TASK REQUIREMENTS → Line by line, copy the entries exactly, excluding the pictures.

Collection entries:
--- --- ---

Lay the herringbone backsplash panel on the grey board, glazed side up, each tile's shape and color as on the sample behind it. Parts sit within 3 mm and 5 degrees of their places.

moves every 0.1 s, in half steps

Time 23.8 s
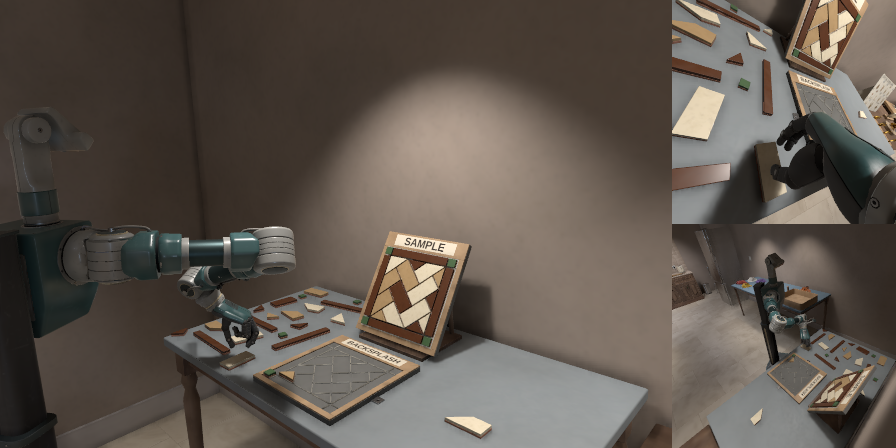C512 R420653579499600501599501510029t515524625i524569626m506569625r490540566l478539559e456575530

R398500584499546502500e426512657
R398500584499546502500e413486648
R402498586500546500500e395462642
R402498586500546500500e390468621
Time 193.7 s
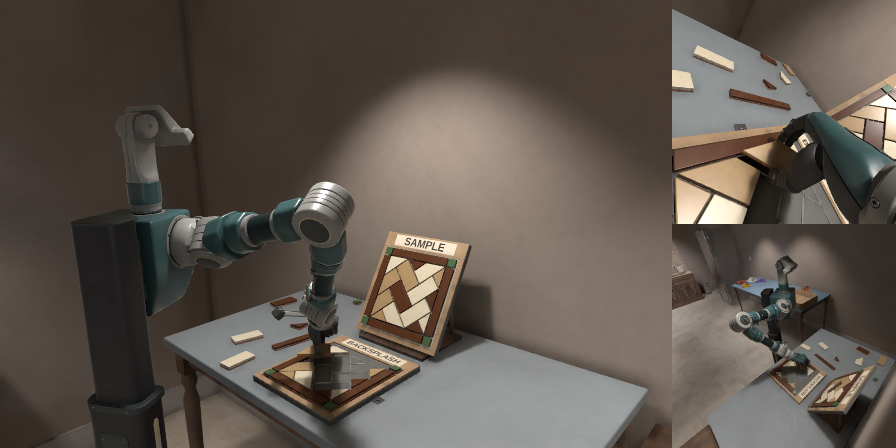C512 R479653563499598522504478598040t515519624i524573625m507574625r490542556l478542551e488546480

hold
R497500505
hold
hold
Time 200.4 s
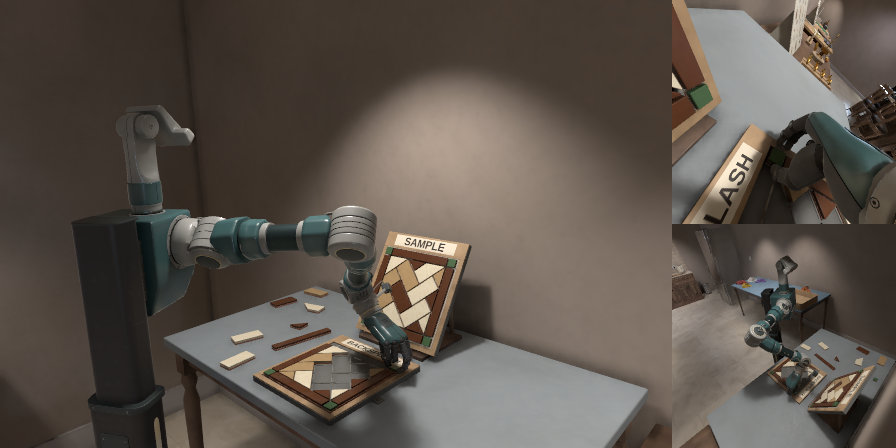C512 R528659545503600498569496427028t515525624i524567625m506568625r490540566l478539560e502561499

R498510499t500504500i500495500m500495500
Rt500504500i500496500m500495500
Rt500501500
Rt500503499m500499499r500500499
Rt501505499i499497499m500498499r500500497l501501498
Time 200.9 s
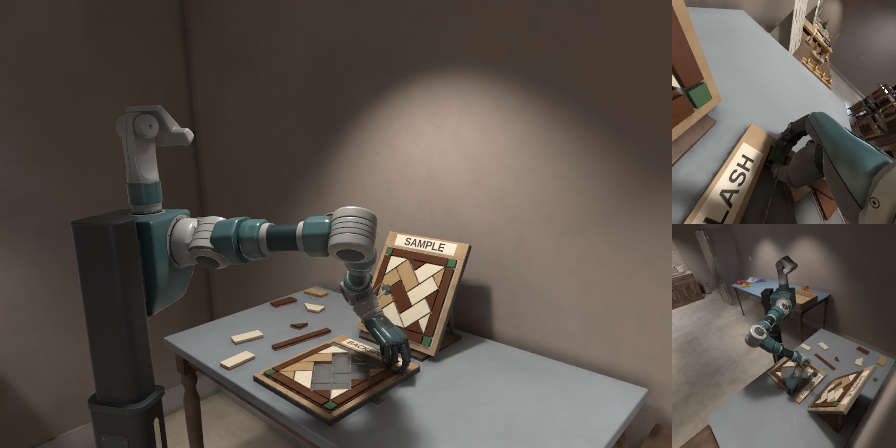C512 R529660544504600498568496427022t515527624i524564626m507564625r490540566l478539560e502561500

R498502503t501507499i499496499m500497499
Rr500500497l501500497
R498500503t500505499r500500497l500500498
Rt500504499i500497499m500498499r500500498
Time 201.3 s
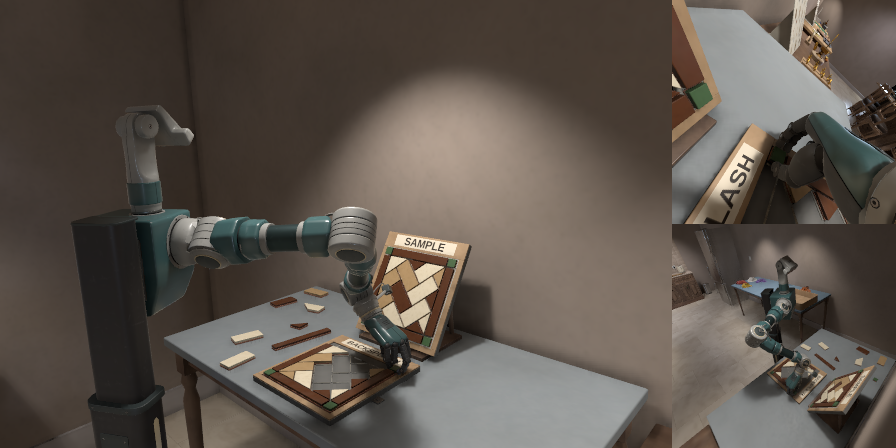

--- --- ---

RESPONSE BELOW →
Lay the herringbone backsplash panel on the grey board, glazed side up, each tile's shape and color as on the sample behind it. Parts sit within 3 mm and 5 degrees of their places.

moves every 0.1 s, in half steps

Time 23.8 s
C512 R420653579499600501599501510029t515524625i524569626m506569625r490540566l478539559e456575530

R398500584499546502500e426512657
R398500584499546502500e413486648
R402498586500546500500e395462642
R402498586500546500500e390468621
Time 193.7 s
C512 R479653563499598522504478598040t515519624i524573625m507574625r490542556l478542551e488546480

hold
R497500505
hold
hold
Time 200.4 s
C512 R528659545503600498569496427028t515525624i524567625m506568625r490540566l478539560e502561499

R498510499t500504500i500495500m500495500
Rt500504500i500496500m500495500
Rt500501500
Rt500503499m500499499r500500499
Rt501505499i499497499m500498499r500500497l501501498
Time 200.9 s
C512 R529660544504600498568496427022t515527624i524564626m507564625r490540566l478539560e502561500

R498502503t501507499i499496499m500497499
Rr500500497l501500497
R498500503t500505499r500500497l500500498
Rt500504499i500497499m500498499r500500498
Time 201.3 s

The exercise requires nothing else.